Colin Dunn
July 31, 2022
min read

Wherever you are consuming the news this week, you'll be seeing the same thing. The words "teetering on the brink of a recession" are popping up with alarming frequency, whether that be in the US, Europe, the UK, China, Australia...

So, how do you respond? Here is a grab-bag of thoughts:

  1. You would expect nothing less from us at ReNew - it starts with MINDSET! Our observations over a combined 50+ years of working in and with the accounting profession are that when the economy is bad, most accountants take the view that their clients won't want to hear from them and will certainly not want to pay for additional services. In other words, they put their tails between their legs and slink away. We've found that the firms that flourish in down economies are those that take the view that their clients need them more than ever - and they get on the front foot to offer help. I was fortunate to 'grow up' in a mid-sized firm in the early '90s in the UK, a very tricky time to navigate. We had work coming out of our ears and were growing at 25% a year because we were constantly thinking about what help our target clients needed, and proactively approaching them to offer that help.
  2. PARETO becomes more important than ever. If you take the view that your target clients need more help, you physically can't do that if you are entangled with clients in the Danger and Insanity Zones. If these terms are unfamiliar to you, get in touch to see what your firm's Insanity Zone looks like.
  3. Stay close to the numbers. Booming economies can cover a multitude of sins. Business clients get away with poor pricing, lack of cost control, undisciplined discounting or ineffective marketing campaigns because there is enough revenue to get by and make a living.

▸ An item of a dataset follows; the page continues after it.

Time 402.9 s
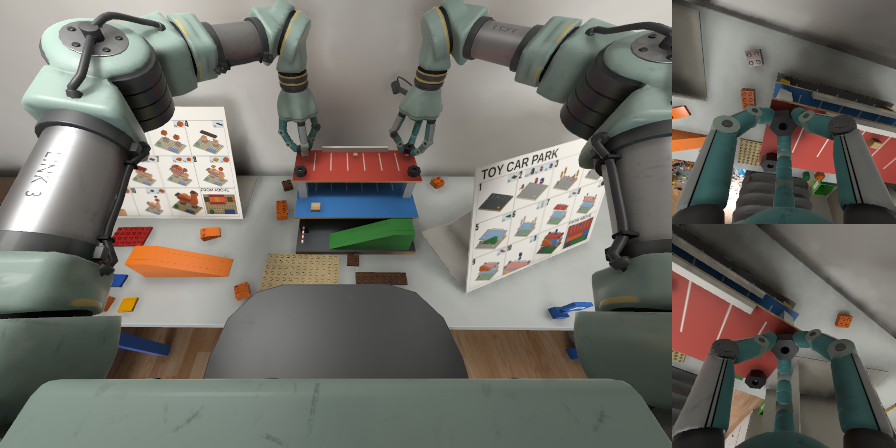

Your high-net-worth individual clients similarly fall into the trap of indisciplined spending or poor investment strategies when their income is strong. What if you met with your top 10 clients and took them through an exercise to see what would happen if sales volume or income dropped by 25%? Or showed them their breakeven sales price. Or explained how many customers they could afford to lose if they increased their prices by 15% before they were worse off? All of this is numbers-based advisory work, which you can scale. Adapt for your target clients.
  4. Leverage technology. Clients are much more receptive to remote CHECK-INS (rather than face-to-face MEETINGS) than they were prior to the pandemic. So, use that to your advantage. You'll gain some efficiencies too. There's research that suggests that the average length of a Zoom meetings can be over 50% shorter than the equivalent face-to-face. People are more inclined to get to the point quickly on a video call. And that's before you factor in any travel time.
  5. Learn advisory skills and teach your team. Our members use our ReNew Your Advisory online training program to learn basic business advisory skills.

In summary, take control, with a mindset that your clients absolutely need you, clear the decks by weeding out the insanity, and get clarity on your advisory offering. When the rest of the profession is taking a step back, it's very easy to stand out just by taking one step forward.